砂丘の上に、蟻のような人影が見えていた。
「知らないわ。……こんなに早くから人を起しといて!」
 つんと澄してすたすた足を早める後から、俊子は落付いた声で注意した。
「でも、他《ほか》で見られないような変な朝ね。」
 東の空の大きな黒雲の影に包まれて、盲《めしい》たようなだだ白い明るみが遠くまで一様に澄み切っていた。
 真先に歩いていた彼は、俄に足を止めた。松林のつきる処に四五本の雑木があって、その下枝のあたりに、白いものが真円く浮出してゆらりと動いた……と思ったのは瞬間で、よく見るとだらりと垂れ下っていた。

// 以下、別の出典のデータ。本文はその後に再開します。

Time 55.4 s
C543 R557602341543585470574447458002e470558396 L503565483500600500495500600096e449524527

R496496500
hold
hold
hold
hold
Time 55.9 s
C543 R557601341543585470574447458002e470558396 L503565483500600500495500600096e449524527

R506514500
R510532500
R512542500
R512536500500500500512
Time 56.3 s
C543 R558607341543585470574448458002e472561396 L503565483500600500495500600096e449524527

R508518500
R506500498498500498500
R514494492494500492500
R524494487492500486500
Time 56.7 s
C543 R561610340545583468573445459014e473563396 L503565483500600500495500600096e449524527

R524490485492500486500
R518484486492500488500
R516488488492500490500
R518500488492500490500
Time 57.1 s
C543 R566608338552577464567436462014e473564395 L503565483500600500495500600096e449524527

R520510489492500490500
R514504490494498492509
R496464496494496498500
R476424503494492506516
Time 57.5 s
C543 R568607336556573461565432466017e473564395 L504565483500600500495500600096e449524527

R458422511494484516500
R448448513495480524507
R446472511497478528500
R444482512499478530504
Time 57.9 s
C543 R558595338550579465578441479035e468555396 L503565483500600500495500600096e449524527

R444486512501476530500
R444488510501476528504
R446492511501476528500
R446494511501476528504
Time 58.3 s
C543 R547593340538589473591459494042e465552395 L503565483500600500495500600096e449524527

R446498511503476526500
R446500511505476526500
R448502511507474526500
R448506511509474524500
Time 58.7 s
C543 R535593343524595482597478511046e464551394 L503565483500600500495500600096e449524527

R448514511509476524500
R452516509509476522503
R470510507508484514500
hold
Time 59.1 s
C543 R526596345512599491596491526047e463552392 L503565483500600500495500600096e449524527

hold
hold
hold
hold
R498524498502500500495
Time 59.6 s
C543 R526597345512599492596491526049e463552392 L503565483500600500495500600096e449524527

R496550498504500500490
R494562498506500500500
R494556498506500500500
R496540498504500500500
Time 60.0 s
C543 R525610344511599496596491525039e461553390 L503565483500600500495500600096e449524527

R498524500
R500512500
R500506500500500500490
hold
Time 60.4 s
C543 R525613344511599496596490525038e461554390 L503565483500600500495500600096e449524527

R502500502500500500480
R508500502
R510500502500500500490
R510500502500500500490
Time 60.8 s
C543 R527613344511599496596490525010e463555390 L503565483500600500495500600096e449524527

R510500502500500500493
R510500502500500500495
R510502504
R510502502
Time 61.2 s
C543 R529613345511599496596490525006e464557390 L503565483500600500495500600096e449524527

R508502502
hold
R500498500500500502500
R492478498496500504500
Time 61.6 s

 ぞーっと身体が悚んだ。が、引き止めた息が保ちきれなくなった間際に、ほっとした。木の枝に提灯がかかってるのだった。
「どうしたの。」
 黙って歩き出すと、此度は喫驚した調子の声で、
「蛇でも居たの。」
 彼はやはり黙って頭を振った。何だか白茶けた気持ちになった。ぼんやり眼を挙げて眺めると、提灯は白張りの無紋だった[#「無紋だった」は底本では「無絞だった」]。それが一寸変だった。
「あら、静夫さんは蛇がお嫌い?」
 わざと不思議がったようなしなをした声だった。